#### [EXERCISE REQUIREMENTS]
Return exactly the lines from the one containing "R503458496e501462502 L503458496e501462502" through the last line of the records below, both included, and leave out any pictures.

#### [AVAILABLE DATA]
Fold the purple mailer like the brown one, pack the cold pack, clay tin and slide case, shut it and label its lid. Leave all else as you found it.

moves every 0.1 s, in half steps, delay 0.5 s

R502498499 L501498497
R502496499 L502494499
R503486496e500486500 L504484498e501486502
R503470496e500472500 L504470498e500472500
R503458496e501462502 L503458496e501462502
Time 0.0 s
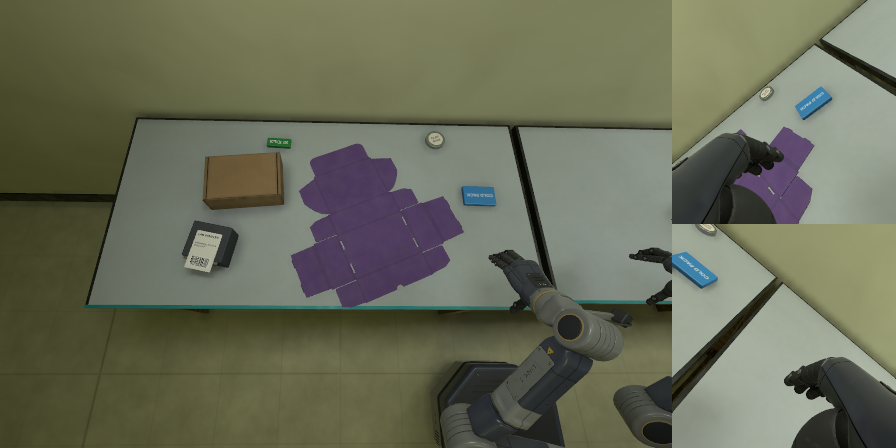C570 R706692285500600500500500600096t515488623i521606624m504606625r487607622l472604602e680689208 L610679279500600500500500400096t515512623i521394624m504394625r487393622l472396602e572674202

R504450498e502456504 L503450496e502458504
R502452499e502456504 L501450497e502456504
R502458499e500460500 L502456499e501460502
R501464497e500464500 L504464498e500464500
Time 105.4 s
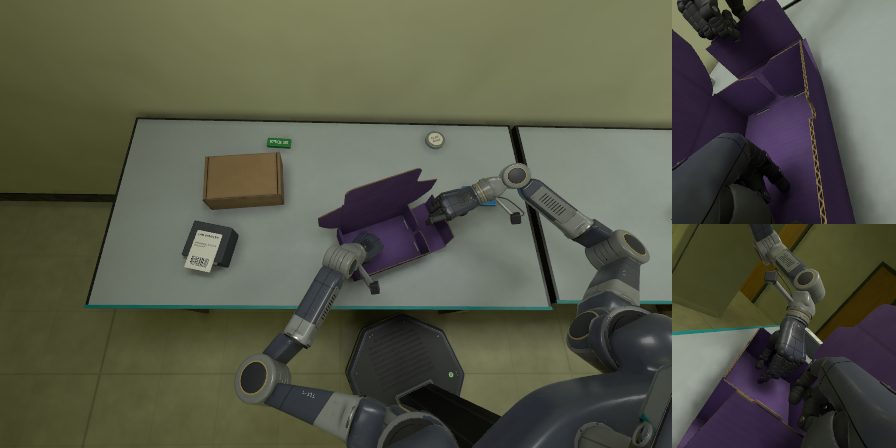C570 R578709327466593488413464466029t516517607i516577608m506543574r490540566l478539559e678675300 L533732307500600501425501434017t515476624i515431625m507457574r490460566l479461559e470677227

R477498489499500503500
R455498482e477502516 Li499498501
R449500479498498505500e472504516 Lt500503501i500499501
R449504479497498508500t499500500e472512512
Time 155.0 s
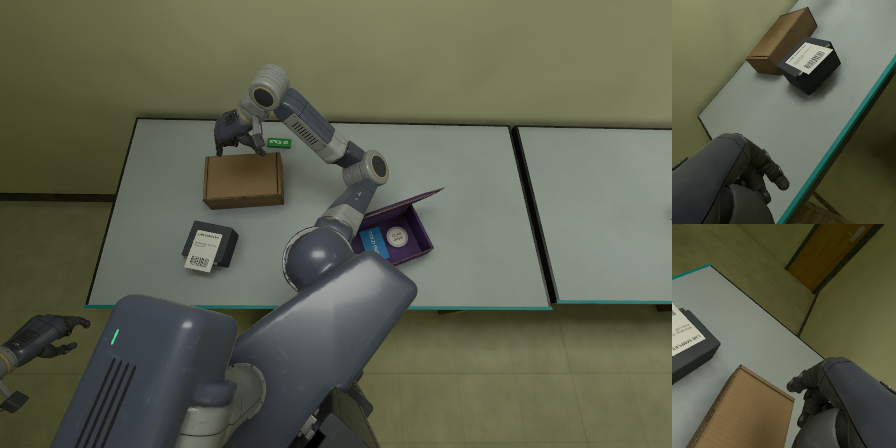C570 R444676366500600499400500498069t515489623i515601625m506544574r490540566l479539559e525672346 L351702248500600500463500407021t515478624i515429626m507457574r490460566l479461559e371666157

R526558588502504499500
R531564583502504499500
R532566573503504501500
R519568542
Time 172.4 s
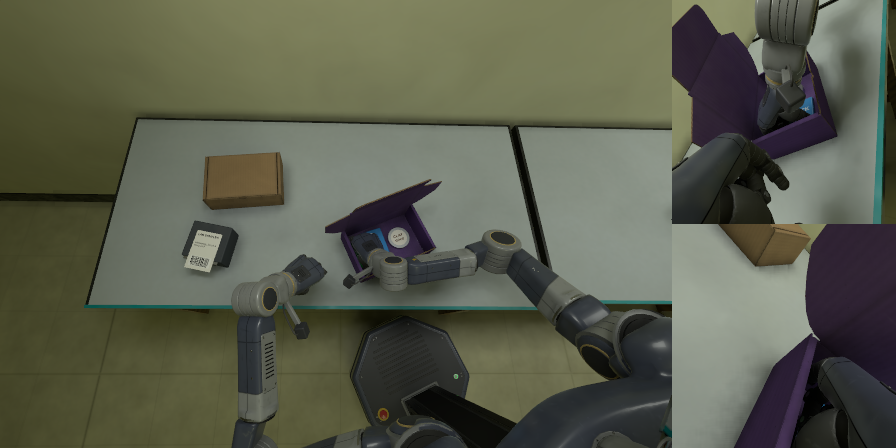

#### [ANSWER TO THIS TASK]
R503458496e501462502 L503458496e501462502
Time 0.0 s
C570 R706692285500600500500500600096t515488623i521606624m504606625r487607622l472604602e680689208 L610679279500600500500500400096t515512623i521394624m504394625r487393622l472396602e572674202

R504450498e502456504 L503450496e502458504
R502452499e502456504 L501450497e502456504
R502458499e500460500 L502456499e501460502
R501464497e500464500 L504464498e500464500
Time 105.4 s
C570 R578709327466593488413464466029t516517607i516577608m506543574r490540566l478539559e678675300 L533732307500600501425501434017t515476624i515431625m507457574r490460566l479461559e470677227

R477498489499500503500
R455498482e477502516 Li499498501
R449500479498498505500e472504516 Lt500503501i500499501
R449504479497498508500t499500500e472512512
Time 155.0 s
C570 R444676366500600499400500498069t515489623i515601625m506544574r490540566l479539559e525672346 L351702248500600500463500407021t515478624i515429626m507457574r490460566l479461559e371666157

R526558588502504499500
R531564583502504499500
R532566573503504501500
R519568542
Time 172.4 s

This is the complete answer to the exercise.